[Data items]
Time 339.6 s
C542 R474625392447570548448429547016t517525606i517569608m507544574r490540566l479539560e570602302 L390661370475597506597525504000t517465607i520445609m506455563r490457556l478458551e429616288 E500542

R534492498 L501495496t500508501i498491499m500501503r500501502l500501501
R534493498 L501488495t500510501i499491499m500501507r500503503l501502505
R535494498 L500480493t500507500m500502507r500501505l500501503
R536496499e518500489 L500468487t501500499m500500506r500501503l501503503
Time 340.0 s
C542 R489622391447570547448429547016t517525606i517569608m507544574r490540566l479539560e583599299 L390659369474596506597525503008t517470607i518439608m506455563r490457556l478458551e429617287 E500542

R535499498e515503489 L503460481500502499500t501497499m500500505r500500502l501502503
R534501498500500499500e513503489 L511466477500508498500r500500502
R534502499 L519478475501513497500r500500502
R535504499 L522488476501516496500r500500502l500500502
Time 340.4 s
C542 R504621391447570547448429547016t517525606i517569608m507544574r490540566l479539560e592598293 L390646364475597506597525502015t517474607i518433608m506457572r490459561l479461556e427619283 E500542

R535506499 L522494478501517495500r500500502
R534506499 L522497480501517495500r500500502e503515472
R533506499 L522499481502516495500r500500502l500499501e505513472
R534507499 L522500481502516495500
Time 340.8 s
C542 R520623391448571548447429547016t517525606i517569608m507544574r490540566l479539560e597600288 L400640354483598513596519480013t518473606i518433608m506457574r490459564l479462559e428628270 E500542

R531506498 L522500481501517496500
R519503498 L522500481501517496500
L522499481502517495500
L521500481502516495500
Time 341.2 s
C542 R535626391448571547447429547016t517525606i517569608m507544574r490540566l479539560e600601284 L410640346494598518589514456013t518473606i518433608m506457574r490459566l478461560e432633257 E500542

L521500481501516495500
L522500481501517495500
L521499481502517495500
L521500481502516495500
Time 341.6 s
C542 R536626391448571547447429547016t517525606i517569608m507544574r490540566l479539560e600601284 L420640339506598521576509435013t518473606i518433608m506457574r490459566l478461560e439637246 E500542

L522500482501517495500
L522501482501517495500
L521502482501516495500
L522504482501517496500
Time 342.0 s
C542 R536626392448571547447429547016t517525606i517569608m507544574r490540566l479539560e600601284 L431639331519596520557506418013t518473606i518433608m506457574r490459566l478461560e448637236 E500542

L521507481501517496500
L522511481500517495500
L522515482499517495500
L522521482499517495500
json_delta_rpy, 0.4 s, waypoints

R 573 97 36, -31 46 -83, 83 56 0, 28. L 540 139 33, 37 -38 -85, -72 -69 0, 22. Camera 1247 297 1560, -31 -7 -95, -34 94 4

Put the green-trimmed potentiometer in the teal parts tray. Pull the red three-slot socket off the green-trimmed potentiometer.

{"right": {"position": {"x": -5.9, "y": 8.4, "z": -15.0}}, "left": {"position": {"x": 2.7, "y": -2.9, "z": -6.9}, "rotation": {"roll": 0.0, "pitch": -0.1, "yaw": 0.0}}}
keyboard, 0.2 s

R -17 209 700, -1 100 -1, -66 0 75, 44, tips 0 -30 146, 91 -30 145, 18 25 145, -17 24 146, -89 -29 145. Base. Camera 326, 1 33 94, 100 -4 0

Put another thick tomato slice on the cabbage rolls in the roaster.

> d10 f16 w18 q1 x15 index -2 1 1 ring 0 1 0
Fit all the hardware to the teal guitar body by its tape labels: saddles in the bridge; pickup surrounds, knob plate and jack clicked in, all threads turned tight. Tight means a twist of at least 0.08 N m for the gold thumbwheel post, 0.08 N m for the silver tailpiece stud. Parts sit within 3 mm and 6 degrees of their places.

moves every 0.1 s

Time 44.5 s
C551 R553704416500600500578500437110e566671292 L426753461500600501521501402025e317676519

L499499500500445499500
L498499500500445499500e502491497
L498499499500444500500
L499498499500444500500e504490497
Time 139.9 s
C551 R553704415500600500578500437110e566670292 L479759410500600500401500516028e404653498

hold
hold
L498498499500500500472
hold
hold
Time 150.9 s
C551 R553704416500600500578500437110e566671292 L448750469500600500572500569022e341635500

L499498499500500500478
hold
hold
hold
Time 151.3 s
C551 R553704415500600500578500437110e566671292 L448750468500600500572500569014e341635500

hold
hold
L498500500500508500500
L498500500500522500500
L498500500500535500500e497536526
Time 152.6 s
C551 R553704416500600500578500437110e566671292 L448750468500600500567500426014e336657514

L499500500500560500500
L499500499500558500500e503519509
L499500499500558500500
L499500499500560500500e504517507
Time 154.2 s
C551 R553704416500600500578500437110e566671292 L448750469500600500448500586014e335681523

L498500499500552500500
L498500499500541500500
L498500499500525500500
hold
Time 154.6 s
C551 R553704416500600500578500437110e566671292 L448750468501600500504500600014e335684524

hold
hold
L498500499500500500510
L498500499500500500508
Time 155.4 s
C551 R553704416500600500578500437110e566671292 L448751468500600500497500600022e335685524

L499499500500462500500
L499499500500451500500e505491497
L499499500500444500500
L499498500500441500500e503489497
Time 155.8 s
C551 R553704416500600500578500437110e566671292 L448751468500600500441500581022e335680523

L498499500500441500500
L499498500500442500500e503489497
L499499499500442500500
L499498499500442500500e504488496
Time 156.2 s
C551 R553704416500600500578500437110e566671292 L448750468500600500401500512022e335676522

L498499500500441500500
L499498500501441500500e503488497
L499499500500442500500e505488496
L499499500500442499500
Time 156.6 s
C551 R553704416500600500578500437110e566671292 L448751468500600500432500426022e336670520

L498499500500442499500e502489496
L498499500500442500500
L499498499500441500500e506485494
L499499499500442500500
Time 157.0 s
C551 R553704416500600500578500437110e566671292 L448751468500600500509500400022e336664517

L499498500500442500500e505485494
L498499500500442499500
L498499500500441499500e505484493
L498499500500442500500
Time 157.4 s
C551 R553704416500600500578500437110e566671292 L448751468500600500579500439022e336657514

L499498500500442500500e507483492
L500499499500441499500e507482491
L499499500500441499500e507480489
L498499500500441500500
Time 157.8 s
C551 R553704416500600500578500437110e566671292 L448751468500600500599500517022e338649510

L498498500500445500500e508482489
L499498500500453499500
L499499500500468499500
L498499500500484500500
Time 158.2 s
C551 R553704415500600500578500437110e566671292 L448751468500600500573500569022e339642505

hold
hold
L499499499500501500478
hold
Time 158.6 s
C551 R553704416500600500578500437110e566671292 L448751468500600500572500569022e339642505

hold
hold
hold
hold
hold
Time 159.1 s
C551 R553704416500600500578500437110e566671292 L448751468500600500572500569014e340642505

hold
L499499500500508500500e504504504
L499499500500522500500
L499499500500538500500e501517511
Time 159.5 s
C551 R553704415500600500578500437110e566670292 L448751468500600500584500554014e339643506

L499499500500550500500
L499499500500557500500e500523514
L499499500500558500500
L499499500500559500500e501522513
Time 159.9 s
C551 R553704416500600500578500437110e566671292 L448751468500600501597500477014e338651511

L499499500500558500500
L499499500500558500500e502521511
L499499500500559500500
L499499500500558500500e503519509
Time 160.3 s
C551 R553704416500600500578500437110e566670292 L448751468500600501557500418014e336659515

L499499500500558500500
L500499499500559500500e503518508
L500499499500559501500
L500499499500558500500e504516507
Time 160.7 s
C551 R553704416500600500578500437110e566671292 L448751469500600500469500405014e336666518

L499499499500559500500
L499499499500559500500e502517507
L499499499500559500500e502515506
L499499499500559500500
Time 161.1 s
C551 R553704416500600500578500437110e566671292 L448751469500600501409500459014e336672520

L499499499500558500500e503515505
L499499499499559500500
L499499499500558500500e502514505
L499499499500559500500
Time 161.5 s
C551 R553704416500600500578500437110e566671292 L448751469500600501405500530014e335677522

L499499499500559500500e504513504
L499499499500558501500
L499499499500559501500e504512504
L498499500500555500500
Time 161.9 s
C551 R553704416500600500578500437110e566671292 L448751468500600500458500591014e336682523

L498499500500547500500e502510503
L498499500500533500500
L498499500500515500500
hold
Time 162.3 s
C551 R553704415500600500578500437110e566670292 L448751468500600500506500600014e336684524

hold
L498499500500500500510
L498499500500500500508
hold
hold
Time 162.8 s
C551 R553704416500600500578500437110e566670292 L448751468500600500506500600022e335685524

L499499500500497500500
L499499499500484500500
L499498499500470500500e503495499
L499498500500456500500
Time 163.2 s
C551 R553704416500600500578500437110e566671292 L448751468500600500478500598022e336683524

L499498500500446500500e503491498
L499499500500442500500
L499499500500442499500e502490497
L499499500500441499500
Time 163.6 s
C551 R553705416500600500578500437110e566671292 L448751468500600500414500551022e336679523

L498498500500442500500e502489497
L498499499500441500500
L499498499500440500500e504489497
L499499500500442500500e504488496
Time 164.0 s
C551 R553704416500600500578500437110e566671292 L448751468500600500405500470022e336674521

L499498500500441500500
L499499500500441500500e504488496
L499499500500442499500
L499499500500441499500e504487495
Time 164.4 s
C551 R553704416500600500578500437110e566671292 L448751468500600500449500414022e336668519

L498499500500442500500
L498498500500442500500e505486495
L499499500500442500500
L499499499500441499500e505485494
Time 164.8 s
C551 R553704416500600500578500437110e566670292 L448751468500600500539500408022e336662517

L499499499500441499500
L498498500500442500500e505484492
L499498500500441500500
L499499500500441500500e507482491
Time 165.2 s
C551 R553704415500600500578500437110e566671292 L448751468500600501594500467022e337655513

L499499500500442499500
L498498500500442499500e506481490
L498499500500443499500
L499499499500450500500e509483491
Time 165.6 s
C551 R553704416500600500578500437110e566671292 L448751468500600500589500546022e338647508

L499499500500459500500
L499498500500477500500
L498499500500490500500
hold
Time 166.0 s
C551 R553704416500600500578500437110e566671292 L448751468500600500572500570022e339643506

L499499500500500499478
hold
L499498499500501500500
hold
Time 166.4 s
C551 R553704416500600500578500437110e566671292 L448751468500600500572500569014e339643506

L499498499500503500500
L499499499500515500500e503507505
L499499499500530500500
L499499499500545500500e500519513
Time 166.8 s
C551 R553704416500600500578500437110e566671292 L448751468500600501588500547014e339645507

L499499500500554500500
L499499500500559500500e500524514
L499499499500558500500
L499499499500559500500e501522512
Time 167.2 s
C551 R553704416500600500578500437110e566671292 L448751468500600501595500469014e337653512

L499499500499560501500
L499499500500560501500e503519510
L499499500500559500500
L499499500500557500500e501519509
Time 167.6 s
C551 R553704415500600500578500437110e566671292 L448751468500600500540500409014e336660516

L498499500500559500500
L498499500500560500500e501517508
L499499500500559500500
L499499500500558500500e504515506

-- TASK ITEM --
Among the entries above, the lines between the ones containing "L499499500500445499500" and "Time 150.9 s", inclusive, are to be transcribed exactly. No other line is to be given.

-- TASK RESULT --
L499499500500445499500
L498499500500445499500e502491497
L498499499500444500500
L499498499500444500500e504490497
Time 139.9 s
C551 R553704415500600500578500437110e566670292 L479759410500600500401500516028e404653498

hold
hold
L498498499500500500472
hold
hold
Time 150.9 s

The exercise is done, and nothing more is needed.